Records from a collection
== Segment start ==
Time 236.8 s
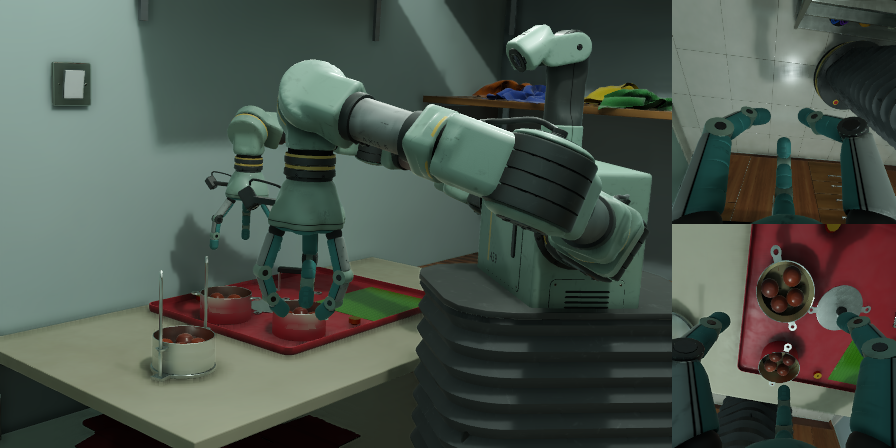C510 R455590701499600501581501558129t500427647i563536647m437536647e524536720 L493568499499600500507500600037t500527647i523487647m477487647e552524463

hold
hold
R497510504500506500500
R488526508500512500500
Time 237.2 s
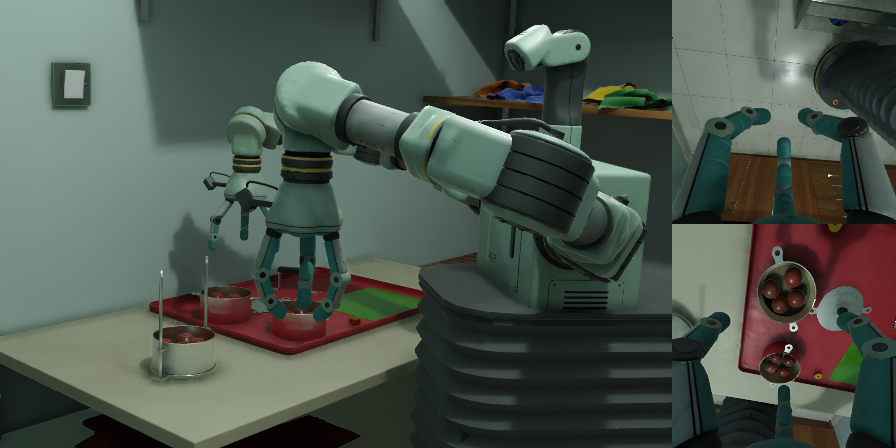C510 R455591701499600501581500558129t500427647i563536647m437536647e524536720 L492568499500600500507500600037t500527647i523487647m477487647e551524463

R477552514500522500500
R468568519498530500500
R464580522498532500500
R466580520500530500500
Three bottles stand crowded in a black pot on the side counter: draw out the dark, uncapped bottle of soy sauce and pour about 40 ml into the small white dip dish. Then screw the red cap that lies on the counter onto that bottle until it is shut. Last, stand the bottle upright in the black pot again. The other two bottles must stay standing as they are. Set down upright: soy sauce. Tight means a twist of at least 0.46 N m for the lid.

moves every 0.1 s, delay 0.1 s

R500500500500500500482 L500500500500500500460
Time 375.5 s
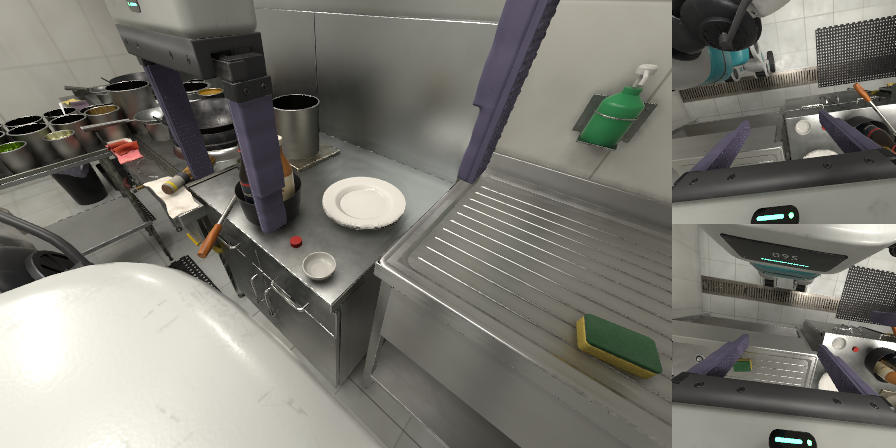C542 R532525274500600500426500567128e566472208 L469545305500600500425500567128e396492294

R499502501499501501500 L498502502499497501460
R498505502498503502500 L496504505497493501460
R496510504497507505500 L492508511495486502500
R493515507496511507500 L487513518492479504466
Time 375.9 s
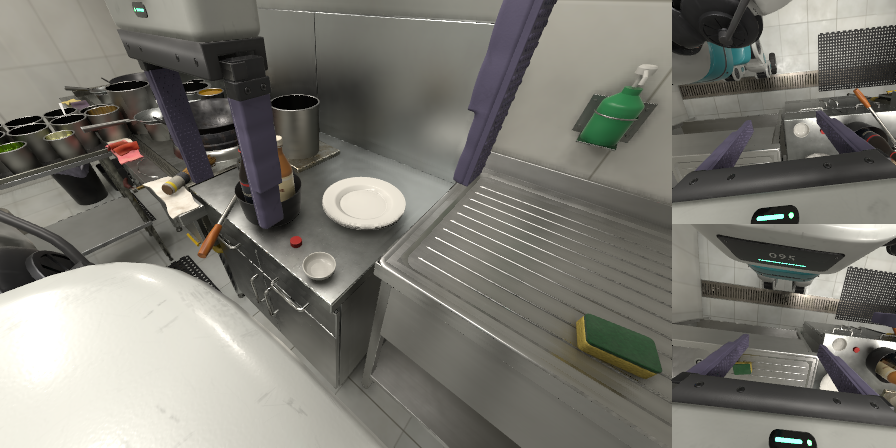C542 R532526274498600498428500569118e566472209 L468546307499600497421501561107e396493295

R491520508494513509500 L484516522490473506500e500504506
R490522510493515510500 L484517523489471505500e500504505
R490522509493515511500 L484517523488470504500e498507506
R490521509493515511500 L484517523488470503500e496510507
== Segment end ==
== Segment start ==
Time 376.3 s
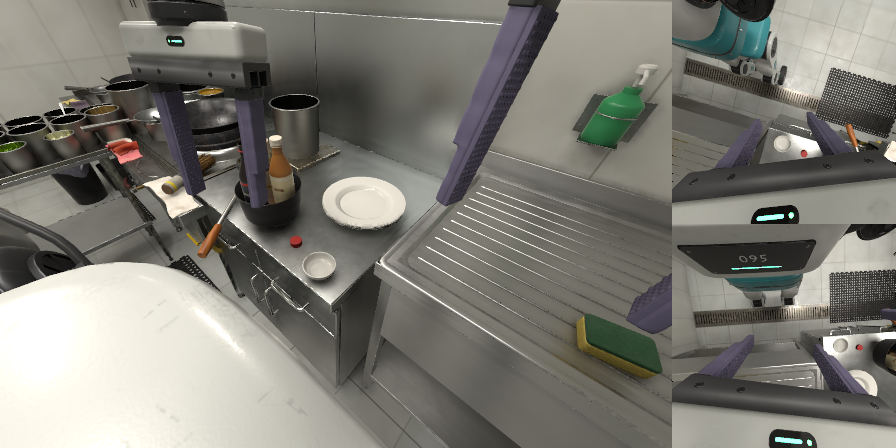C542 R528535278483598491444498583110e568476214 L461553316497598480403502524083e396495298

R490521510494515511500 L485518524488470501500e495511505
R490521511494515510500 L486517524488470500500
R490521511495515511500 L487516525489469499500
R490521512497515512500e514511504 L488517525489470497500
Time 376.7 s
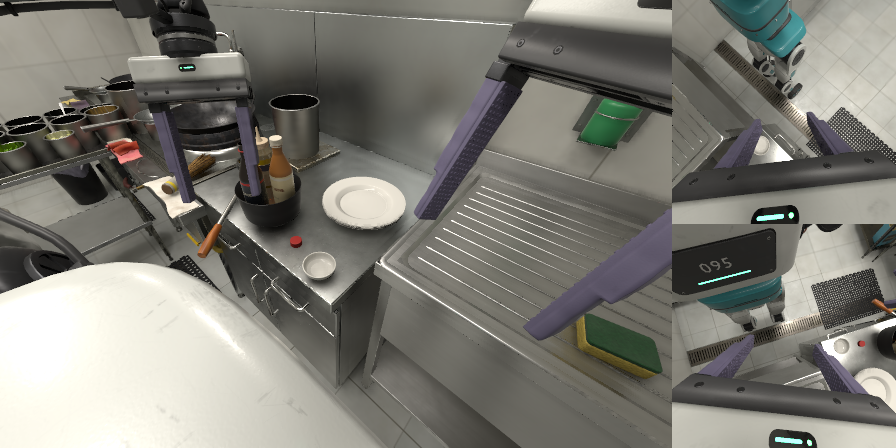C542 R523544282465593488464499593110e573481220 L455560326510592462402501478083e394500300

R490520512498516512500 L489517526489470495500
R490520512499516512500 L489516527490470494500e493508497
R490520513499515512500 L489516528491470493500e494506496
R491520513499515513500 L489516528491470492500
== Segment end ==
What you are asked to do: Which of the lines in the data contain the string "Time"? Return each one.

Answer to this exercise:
Time 236.8 s
Time 237.2 s
Time 375.5 s
Time 375.9 s
Time 376.3 s
Time 376.7 s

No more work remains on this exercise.